В семь минут четвертого раздался шум сливного бачка. Из туалета вышел ассистент и направился в мою сторону на своих длинных ногах-ходулях.
— Ты уже в курсе? — спросил он тихо.
— Да. Штарк хочет открыть киоск, а Кац против.
— Она своего добьется, — сказал ассистент.
Я был того же мнения. Для фройляйн Штарк, уроженки Аппенцеля, киоск означал кусочек родины: там на каждой вершине — киоск. А что бы они делали в купальне без киоска? Она была бы убыточным заведением.
— В том-то и дело, монсеньер, — заявила она. — Там, где человеку хорошо, он пишет открытки близким, пьет ликер и ест ореховые хлебцы.
Это было вечером в моем последнем сентябре. Дядюшка уже облачился в зимнюю сутану; фройляйн Штарк стояла в дверях в своих башмаках-караваях, я, как всегда, сидел в двух стульях от дядюшки и хотя еще присутствовал на борту, но уже утратил свою реальность, перестал играть какую бы то ни было роль — tempi passati.[30]
— Не забывайте, что мы могли бы продавать и ваши брошюры, — прибавила фройляйн Штарк.
Дядюшка положил руки на стол, справа и слева от тарелки, откинулся на спинку своего похожего на трон кресла и сказал, возведя глаза к потолку:
— Фройляйн Штарк, я не помню, чтобы я нажимал на кнопку звонка.
Она кивнула.
— Я подумала: киоск мы поставим справа от входа в оконном проеме.

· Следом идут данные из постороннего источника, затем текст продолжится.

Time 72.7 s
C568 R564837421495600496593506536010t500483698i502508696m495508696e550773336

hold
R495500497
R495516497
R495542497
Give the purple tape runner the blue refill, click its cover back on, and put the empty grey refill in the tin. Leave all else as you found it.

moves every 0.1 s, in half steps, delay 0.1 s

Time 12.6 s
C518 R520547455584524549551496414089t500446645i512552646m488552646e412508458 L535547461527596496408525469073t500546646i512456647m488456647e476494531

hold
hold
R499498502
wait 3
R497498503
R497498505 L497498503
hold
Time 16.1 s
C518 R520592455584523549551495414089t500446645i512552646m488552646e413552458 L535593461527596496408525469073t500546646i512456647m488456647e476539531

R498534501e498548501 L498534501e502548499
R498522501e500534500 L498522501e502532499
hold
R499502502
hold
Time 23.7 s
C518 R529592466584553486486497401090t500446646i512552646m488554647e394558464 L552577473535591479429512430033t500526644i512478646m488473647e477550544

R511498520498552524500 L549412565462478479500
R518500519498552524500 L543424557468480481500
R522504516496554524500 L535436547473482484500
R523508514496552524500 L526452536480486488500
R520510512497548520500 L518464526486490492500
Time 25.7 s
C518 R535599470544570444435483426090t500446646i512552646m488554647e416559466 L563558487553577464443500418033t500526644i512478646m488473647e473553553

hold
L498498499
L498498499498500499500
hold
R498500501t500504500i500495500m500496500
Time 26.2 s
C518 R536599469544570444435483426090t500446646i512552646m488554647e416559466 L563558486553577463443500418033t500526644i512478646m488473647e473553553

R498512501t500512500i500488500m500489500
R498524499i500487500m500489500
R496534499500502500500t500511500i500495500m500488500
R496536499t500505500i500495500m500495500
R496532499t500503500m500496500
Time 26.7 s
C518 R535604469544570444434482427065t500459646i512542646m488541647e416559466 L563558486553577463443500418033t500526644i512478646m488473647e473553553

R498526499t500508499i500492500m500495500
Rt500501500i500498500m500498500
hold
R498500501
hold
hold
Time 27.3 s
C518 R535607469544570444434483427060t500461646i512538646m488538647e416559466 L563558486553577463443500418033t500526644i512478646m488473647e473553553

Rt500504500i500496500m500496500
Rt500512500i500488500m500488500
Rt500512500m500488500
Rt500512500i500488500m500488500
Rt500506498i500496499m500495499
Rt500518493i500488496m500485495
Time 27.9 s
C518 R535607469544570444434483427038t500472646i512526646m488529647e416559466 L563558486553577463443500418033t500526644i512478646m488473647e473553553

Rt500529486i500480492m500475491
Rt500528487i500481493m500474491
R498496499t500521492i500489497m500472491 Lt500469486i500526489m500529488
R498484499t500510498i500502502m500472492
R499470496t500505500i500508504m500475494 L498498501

— Любезнейшая, кто здесь шеф?
— Вы заведуете книгами, — ответила она хитро, — а мое дело позаботиться о том, чтобы мы заработали на киоске кучу денег.
— Фройляйн Штарк, — ответствовал дядюшка, — здесь библиотека. У нас на борту — несметные сокровища Востока и Запада, всё — от Аристотеля до ящура, и я не позволю ни вам, ни кому бы то ни было оскорбить возвышенно-благородный дух презренным мамоной!
— Нет, позволите, — сказала она.
— Нет, не позволю, — сказал он.
Под потолком поблескивали хрустальные призмы люстры, окна потемнели, дядюшкины предшественники исчезли в матовом блеске своих покрытым лаком портретов.
— Монсеньер, — не унималась фройляйн Штарк, — мальчишка обошелся нам недешево, это были дополнительные расходы, целое лето, и вообще: что вы имеете против киоска? У вашего отца тоже был киоск.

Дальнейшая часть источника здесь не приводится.